The survey indicates that Oracle's corporate image is in the worst shape it's been in the 12 years that Techtel has been measuring it. The research firm surveys hundreds of IT buyers each quarter to measure their perceptions of numerous computer companies.

Blocking and tackling with Microsoft
Microsoft is doubling the number of months that corporate customers can block automatic delivery of Windows XP Service Pack 2. The company altered its policy for preventing the automatic download of SP2 through Automatic Update or Windows Update, two services for automatically downloading important Windows updates to PCs via the Internet.

Corporate customers now have about eight months--or until the middle of April--to prepare for the security-related update, which may require testing for compatibility with other business applications before installation.

Microsoft is also looking at allowing companies to block the use of iPods and other portable storage devices. In the next version of Windows, Microsoft plans to give big companies an easy way to block use of such devices, while making it easier for consumers to connect their home systems to them.

Much has been made of the security risks posed by portable storage devices known as USB keys, or flash drives, music players like the iPod, and other small gadgets that can store vast amounts of data. Some fear that such tiny devices can be used to quickly copy sensitive data off business PC hard drives, or to introduce malicious software onto corporate networks.

Gadget focus
Sony plans to launch a new camcorder in November that can record and play back high-definition video. The device, part of the company's Handycam line, records and plays back video with a resolution of 1,440 pixels by 1,080 lines, the highest in any consumer camcorder.

Dubbed the HDR-FX1, the device uses MPEG2 compression, which is the same type normally used for digital broadcasts and DVDs. It also features a 3.5-inch, wide-screen LCD display. The camcorder will sell for about $3,700, Sony said.

Meanwhile, Panasonic announced a DVD recorder that takes requests from the road. The machine has a 400GB hard disk drive and is designed to let consumers program recording remotely over the Internet--including via cell phones.

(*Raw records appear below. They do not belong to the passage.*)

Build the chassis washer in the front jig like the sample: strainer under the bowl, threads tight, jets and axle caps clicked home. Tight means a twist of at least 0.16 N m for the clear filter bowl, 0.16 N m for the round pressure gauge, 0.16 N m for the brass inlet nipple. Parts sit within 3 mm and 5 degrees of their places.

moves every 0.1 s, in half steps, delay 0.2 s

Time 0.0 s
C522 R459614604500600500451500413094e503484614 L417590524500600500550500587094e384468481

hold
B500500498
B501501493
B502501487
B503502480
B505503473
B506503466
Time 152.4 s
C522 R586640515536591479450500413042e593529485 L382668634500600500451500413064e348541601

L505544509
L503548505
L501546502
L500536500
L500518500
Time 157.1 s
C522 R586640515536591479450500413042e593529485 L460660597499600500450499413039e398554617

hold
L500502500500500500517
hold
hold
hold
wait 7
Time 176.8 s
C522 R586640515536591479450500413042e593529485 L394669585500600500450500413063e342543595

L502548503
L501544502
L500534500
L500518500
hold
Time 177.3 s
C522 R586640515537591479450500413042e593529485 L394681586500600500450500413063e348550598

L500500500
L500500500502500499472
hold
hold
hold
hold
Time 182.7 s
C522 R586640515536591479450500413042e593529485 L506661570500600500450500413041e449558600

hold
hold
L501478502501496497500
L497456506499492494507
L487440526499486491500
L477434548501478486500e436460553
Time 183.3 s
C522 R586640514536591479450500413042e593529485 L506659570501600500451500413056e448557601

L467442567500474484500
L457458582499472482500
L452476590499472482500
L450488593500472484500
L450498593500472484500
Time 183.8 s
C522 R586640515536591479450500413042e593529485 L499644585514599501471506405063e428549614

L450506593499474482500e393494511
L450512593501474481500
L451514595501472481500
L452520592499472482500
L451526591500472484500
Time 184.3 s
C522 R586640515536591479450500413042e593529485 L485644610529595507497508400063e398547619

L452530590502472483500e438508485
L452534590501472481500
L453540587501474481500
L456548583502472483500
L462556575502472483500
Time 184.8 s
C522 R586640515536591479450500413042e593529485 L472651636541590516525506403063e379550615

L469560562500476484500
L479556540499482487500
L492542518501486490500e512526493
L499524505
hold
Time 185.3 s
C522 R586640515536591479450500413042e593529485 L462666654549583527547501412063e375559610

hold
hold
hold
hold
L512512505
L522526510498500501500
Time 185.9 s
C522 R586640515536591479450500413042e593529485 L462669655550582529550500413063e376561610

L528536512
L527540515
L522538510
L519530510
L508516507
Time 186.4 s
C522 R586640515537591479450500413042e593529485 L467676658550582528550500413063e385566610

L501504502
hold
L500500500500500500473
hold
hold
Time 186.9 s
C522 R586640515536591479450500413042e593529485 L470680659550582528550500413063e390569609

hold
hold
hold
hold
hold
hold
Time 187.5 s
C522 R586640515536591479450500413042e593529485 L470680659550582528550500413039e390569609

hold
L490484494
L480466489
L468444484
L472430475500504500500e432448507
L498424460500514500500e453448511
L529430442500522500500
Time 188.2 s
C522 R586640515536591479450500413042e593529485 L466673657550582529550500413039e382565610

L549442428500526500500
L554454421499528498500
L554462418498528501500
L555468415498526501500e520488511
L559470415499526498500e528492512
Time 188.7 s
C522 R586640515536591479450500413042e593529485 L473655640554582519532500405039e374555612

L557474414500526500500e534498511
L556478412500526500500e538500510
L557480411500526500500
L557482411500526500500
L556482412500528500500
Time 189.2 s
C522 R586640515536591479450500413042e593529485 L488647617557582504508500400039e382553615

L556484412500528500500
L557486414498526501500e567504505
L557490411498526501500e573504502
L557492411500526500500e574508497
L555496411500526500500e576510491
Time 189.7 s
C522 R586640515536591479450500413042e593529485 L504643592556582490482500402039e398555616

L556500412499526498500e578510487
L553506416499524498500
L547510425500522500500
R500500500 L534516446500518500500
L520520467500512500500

The new product, dubbed the DMR-E500H, and related devices with smaller hard drives, are slated to be available in Japan beginning Sept. 21. The DMR-E500H, billed as allowing for more than 700 hours of recorded video, demonstrates the growing capabilities of devices combining DVD recording with hard drives.

Also of note
Microsoft launched a new line of keyboards and mice, including models with built-in fingerprint readers...Apple Computer released an update to its Mac OS X operating system to fix 15 security issues in the software...After undergoing surgery in late July for a rare form of pancreatic cancer, Apple Computer Chief Executive Steve Jobs is on the road to recovery and plans to return to full-time work later this month...German police said a 19-year-old has admitted to hijacking the domain of the eBay Germany Web site and is likely to face charges of computer sabotage.